Não sei muito bem o que sinto: nesse exato momento, o medo vence o resto e

deixa tudo meio embaçado. Mas é só um instante. Logo depois, é como se meu

estômago estivesse se revirando todo.

Morgan está ali, no carro, a poucos passos de mim. Quanto tempo esperei,

quantas vezes imaginei esse momento. E mais uma vez, uma pontada, uma fisgada, o

medo de que possa desaparecer diante dos meus olhos. Ele é mais rápido do que eu:

abre a porta do carro, desce e olha para mim. Seus olhos violeta são ainda mais

bonitos do que lembrava. Seus cabelos têm um brilho dourado sob a luz do lampião.

Caminha para mim e sorri.

Não diz nada, nem eu a ele. Só me abraça como se não quisesse mais me deixar

partir. Morgan não tem perfume, não tem calor. É um espírito profundo que me

envolve e me faz sua.

Quando nos afastamos, olhos nos olhos, vivemos um instante de entendimento

puro, sem palavras.

Com uma das mãos, ele afasta meus cabelos do rosto.

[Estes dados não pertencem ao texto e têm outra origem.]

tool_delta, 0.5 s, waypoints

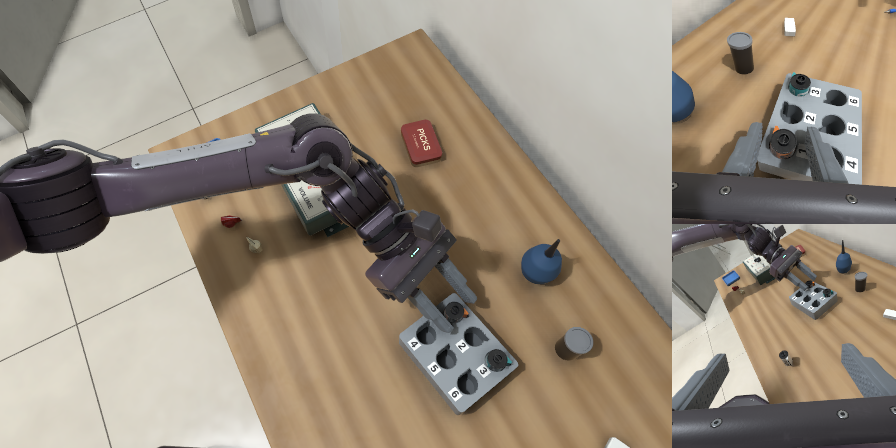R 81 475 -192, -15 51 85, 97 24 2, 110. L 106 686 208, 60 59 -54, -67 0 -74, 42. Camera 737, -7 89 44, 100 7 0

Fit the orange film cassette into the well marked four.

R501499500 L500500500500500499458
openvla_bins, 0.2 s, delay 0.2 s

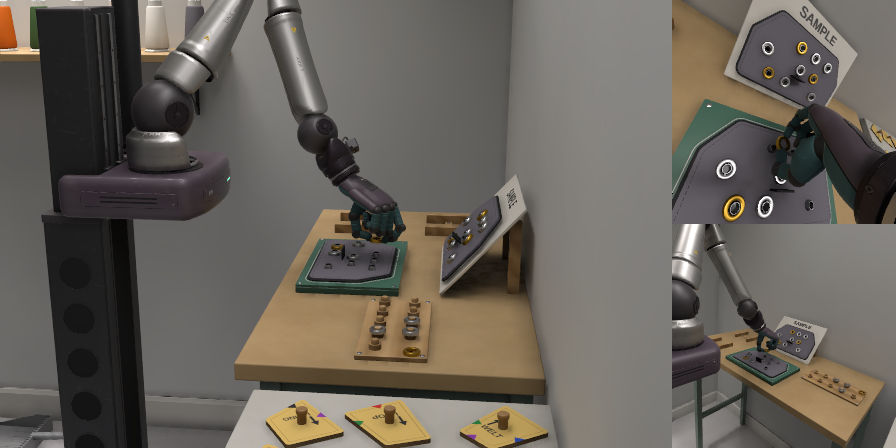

As pontas de seus dedos

frios me provocam arrepios e uma onda de sensações que se espalha por todo o meu

corpo.

Vejo seu nariz, sua boca se aproximarem mais e mais. Mas nesse momento uma

coisa que eu não esperava dispara dentro de mim. Seus lábios tentam atrair os meus,

mas eles resistem. Dou um passo para trás. Ele não reage. Tudo o que passei no

período em que ele não estava lá volta à superfície, tim-tim por tim-tim. Uma voz

me diz que fique esperta, relembra cada noite sem dormir, cada fuga, cada terror sem

explicação.

— Quero que me explique essa história toda — limito-me a dizer.

Ele concorda.

— Vamos para o carro.

Morgan dirige rápido, está em silêncio, mergulhado em seus pensamentos.

Também olho a rua na minha frente. Atravessamos a Ponte Nova do aeroporto,

cruzando apenas com os poucos carros que trafegam na direção oposta.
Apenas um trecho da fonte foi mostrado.